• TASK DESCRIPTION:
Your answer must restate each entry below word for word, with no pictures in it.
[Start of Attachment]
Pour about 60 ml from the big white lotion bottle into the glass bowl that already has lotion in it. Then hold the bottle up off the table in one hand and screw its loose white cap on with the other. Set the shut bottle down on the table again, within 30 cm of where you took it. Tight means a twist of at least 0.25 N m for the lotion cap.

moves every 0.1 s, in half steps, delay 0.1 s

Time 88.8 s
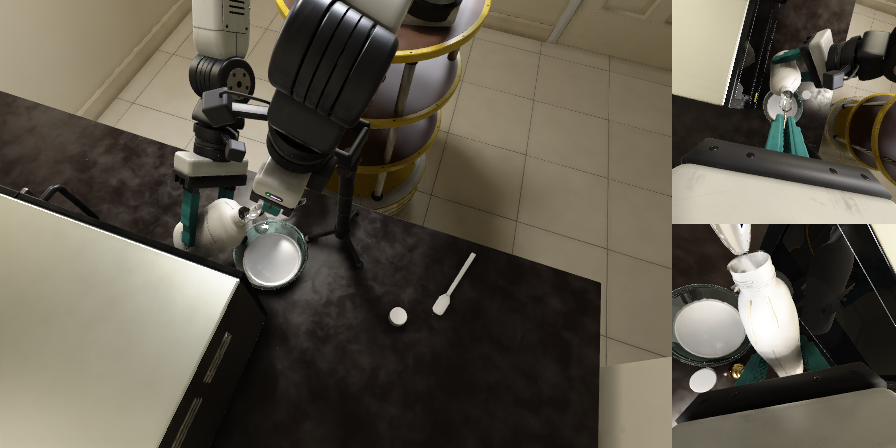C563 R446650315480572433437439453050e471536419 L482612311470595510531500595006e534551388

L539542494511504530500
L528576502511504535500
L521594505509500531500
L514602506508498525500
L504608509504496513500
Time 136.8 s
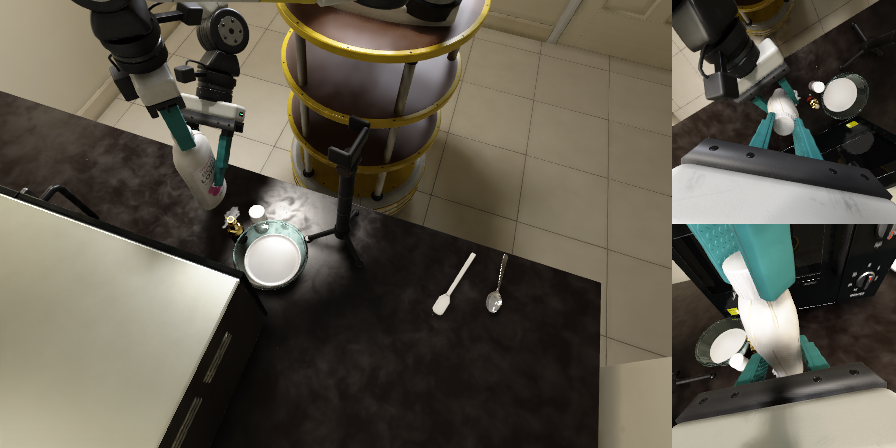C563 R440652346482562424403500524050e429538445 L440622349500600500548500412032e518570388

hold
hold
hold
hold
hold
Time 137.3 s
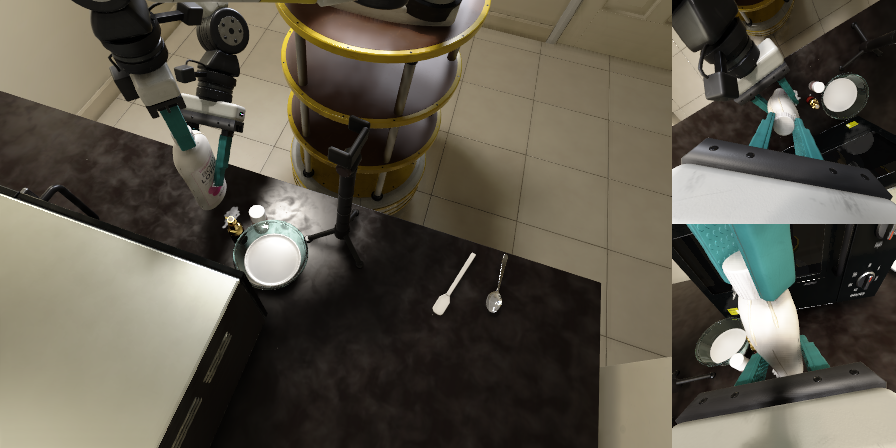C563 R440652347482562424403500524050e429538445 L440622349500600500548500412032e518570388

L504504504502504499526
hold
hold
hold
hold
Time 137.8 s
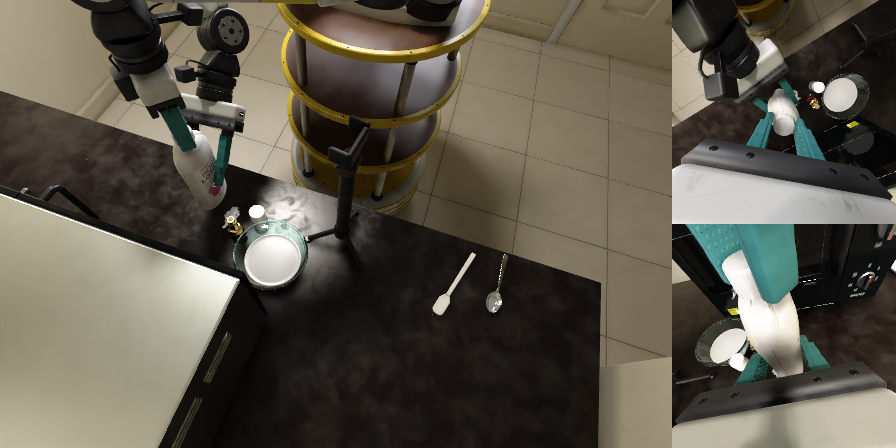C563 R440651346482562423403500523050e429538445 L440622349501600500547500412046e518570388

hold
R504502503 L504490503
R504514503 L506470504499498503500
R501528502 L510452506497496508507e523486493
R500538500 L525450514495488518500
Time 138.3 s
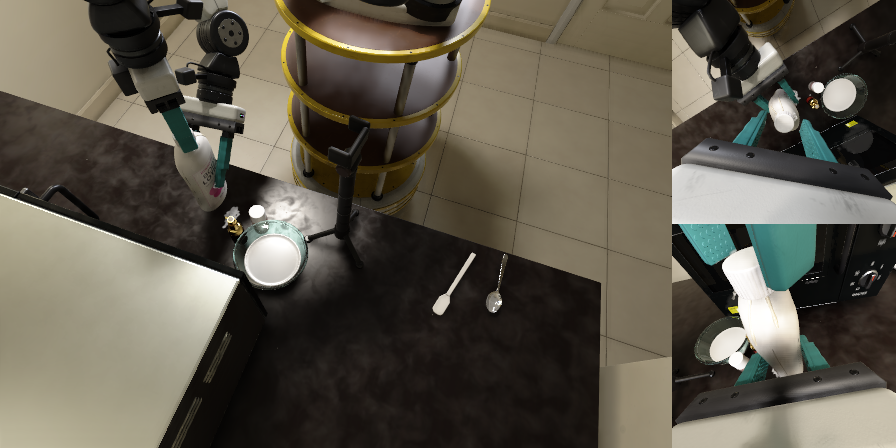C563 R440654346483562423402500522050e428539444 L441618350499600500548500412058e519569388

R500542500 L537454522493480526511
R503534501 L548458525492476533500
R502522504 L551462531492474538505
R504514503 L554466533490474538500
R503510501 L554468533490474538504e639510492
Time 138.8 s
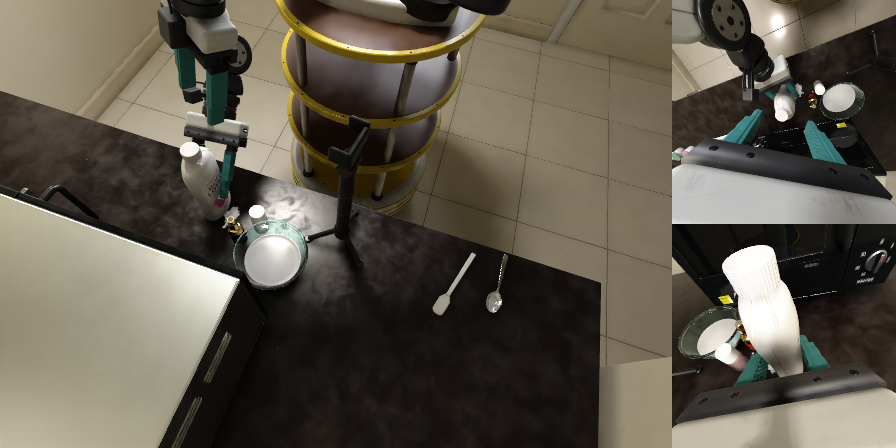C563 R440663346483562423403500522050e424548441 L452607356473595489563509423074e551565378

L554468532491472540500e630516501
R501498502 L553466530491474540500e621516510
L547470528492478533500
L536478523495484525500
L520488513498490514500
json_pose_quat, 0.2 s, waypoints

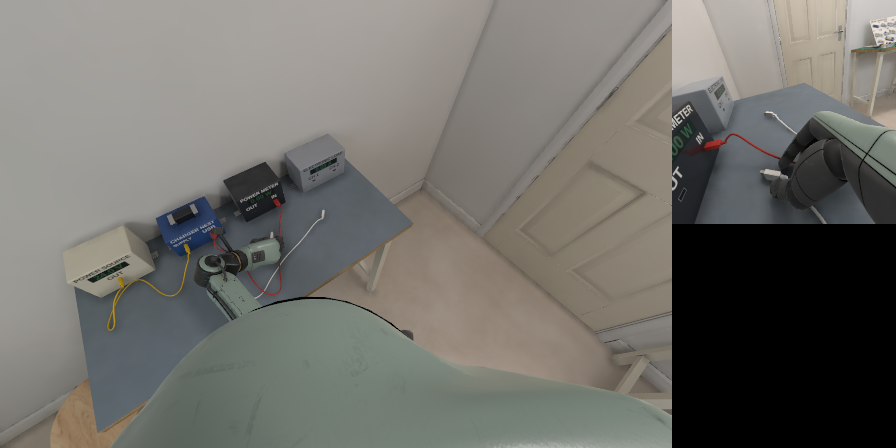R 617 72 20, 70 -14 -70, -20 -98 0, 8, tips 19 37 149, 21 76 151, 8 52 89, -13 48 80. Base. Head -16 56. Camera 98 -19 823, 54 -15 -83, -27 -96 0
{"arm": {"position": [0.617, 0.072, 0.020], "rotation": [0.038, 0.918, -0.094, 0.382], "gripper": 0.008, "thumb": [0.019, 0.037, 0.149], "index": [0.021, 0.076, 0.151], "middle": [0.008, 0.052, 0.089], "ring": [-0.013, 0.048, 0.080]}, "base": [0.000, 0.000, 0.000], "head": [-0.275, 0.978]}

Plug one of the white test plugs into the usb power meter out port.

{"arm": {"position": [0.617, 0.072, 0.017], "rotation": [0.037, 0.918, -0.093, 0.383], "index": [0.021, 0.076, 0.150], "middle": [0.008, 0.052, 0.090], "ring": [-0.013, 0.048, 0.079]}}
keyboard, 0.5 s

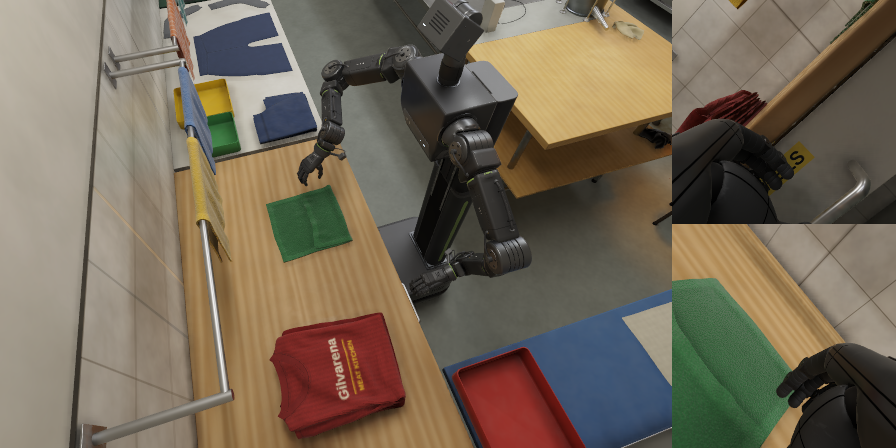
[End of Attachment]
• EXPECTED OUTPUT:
Pour about 60 ml from the big white lotion bottle into the glass bowl that already has lotion in it. Then hold the bottle up off the table in one hand and screw its loose white cap on with the other. Set the shut bottle down on the table again, within 30 cm of where you took it. Tight means a twist of at least 0.25 N m for the lotion cap.

moves every 0.1 s, in half steps, delay 0.1 s

Time 88.8 s
C563 R446650315480572433437439453050e471536419 L482612311470595510531500595006e534551388

L539542494511504530500
L528576502511504535500
L521594505509500531500
L514602506508498525500
L504608509504496513500
Time 136.8 s
C563 R440652346482562424403500524050e429538445 L440622349500600500548500412032e518570388

hold
hold
hold
hold
hold
Time 137.3 s
C563 R440652347482562424403500524050e429538445 L440622349500600500548500412032e518570388

L504504504502504499526
hold
hold
hold
hold
Time 137.8 s
C563 R440651346482562423403500523050e429538445 L440622349501600500547500412046e518570388

hold
R504502503 L504490503
R504514503 L506470504499498503500
R501528502 L510452506497496508507e523486493
R500538500 L525450514495488518500
Time 138.3 s
C563 R440654346483562423402500522050e428539444 L441618350499600500548500412058e519569388

R500542500 L537454522493480526511
R503534501 L548458525492476533500
R502522504 L551462531492474538505
R504514503 L554466533490474538500
R503510501 L554468533490474538504e639510492
Time 138.8 s
C563 R440663346483562423403500522050e424548441 L452607356473595489563509423074e551565378

L554468532491472540500e630516501
R501498502 L553466530491474540500e621516510
L547470528492478533500
L536478523495484525500
L520488513498490514500
json_pose_quat, 0.2 s, waypoints

R 617 72 20, 70 -14 -70, -20 -98 0, 8, tips 19 37 149, 21 76 151, 8 52 89, -13 48 80. Base. Head -16 56. Camera 98 -19 823, 54 -15 -83, -27 -96 0
{"arm": {"position": [0.617, 0.072, 0.020], "rotation": [0.038, 0.918, -0.094, 0.382], "gripper": 0.008, "thumb": [0.019, 0.037, 0.149], "index": [0.021, 0.076, 0.151], "middle": [0.008, 0.052, 0.089], "ring": [-0.013, 0.048, 0.080]}, "base": [0.000, 0.000, 0.000], "head": [-0.275, 0.978]}

Plug one of the white test plugs into the usb power meter out port.

{"arm": {"position": [0.617, 0.072, 0.017], "rotation": [0.037, 0.918, -0.093, 0.383], "index": [0.021, 0.076, 0.150], "middle": [0.008, 0.052, 0.090], "ring": [-0.013, 0.048, 0.079]}}
keyboard, 0.5 s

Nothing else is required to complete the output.